血糖値についてはこれまで、細い針で指先に傷をつけ、少量の血液を採取して血糖値を測る方法が主流でした。
比較的最近になって腕に電極を張るタイプ(2週間)の血糖モニターが開発され、重症の糖尿病の患者さんに使用されるようになっています。(皮膚の下に埋め込むタイプもあります。)
この腕に張るタイプのモニターを使うことで最近多くのことがわかってきています。(血糖値がしっかり下がっていると思われた人でも意外と食後に血糖が上がっていたりすることや、同じものを食べても食事をする順番などによってもかなり血糖の上がり方が違う事などがわかってきました)

こちらは糖尿病のある患者さんだけでなく、家族に糖尿病の人がいる場合や血糖値や肥満が気になる人など、多くの人の助けになりそうな機能です。
糖尿病が発見できるというのはもちろんのこと、ある程度の精度があり、交換部品無しで使用できるのであれば、すでに糖尿病がある方にとっても非常に役立ちます。(現在の持続血糖モニターの電極は1枚7500円くらいしますが、糖尿病のある方の中でも医療保険でカバーできる人はごく一部です。)
ただ、皮膚に接着する電極なしで血糖値を測るとなると汗などによって誤差が出てこないかなど気になるところではあります。(現在の持続血糖モニターは汗などで電極がはがれてしまう場合などがあります。)血糖値が下がりすぎると冷や汗が出たりしますのでそれによって測定値が大きく狂ってしまったりするとすれば少々微妙かもしれません。

異常の有無にかかわらず、症状がある場合は医療機関に相談を

いかがだったでしょうか?どの機能も私個人としては大変興味があり、ぜひ使ってみたいものです。(残念ながら筆者はiPhoneでないのでまだ当分お預けです。)
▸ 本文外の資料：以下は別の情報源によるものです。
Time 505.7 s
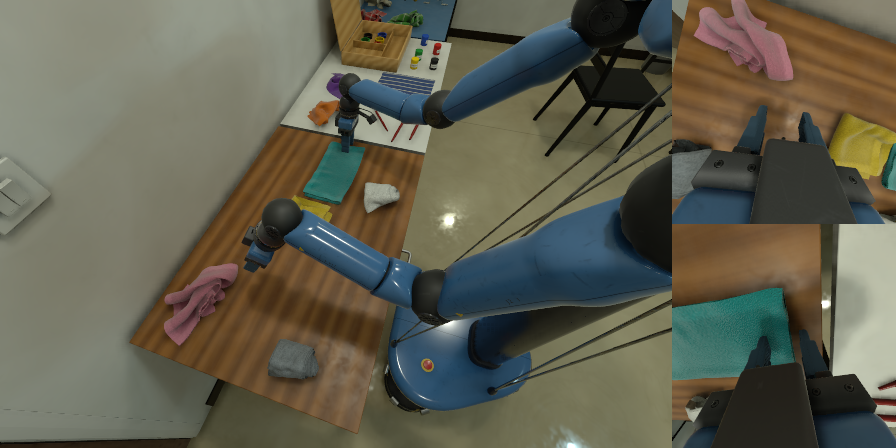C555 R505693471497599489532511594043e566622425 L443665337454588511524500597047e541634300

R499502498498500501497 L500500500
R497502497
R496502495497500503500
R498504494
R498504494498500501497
いずれの機能も正しく使用できれば非常に便利で、病気の発見に役立ちますが医師ではなく、医学知識のない人が最初に判断するという点に大きな問題があります。検査についての十分な知識がなければモニターの異常値が示す事や各モニターの誤差や限界などを正しく判断できない場合があるからです。
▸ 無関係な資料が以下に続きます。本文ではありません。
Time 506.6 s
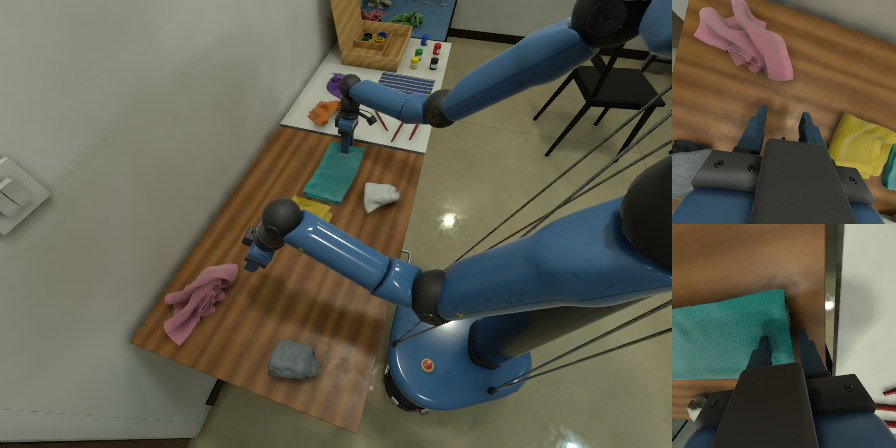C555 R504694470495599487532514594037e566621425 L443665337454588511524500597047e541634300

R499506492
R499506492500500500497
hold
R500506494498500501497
もちろん、スマートウォッチのモニターが病気の早期発見に結び付く可能性は十分にあるので、異常値が表示された場合は一度医療機関にご相談いただく事をお勧めします。(精密検査の結果、異常がないこともあります。)また、症状がある場合は、たとえスマートウォッチのモニターで異常がない場合であっても自分で判断することなく、一度医療機関にご相談いただく事をお勧めします。